ABOUT THE AUTHOR: Joseph Perry writes for the film websites Gruesome Magazine, The Scariest Things, Horror FuelThe Good, the Bad and the Verdict and Diabolique Magazine; for the film magazines Phantom of the Movies’ VideoScope and Drive-In Asylum; and for the pop culture websites When It Was Cool and Uphill Both Ways. He is also one of the hosts of When It Was Cool’s exclusive Uphill Both Ways podcast and can occasionally be heard as a cohost on Gruesome Magazine’s Decades of Horror: The Classic Era podcast.

Official synopsis: From writer/director SkyDirects (Run Nixon), Afraid? follows a group of high school friends whose Halloween weekend getaway spirals into a deadly game of What Are You Afraid Of? — a chilling look at how fear manifests when trust turns to survival.

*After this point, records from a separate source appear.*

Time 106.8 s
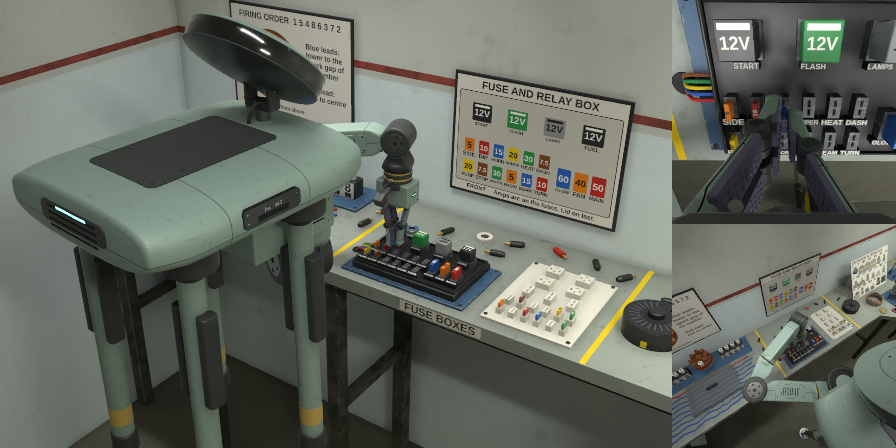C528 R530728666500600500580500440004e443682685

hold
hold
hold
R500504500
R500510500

The film stars Kendre Berry, Teairra Mari, and features a cameo by four-time Grammy nominee Mase.

 Director SkyDirects makes a valiant attempt at crafting a throwback-feel slasher movie with mostly Black characters at the forefront with Afraid? (AKA What Are You Afraid Of?), but the result is a film that seems to try to do too much and ends up being unfocused. Its reliance on slasher movie cliches without bringing much new to the table is also a detriment.

The cast members and their performances are the stand-out in terms of positives for the film. They put their all into their roles, although the writing gives them little to work with other than bickering, flirting, or making up with one another before the kills begin. The screenplay is also heavy on cliches, from the red herring seemingly insane local to the rednecks hassling the protagonists to the standard cabin in the woods with no cellphone reception, and beyond. Also, it takes a solid hour before the slasher first strikes.

Plot points are brought up and then dropped; for example, the “What Are You Afraid Of?” game that makes up the alternate title — shown to start the end credits — is only used long enough to set up a scene for one character. Edits are also sometimes head scratchers, including one jump from the characters to seemingly stock footage.

I wish I could offer more positives to offer for Afraid?. I would recommend it for slasher movie completists and aficionados of lower budget indie horror.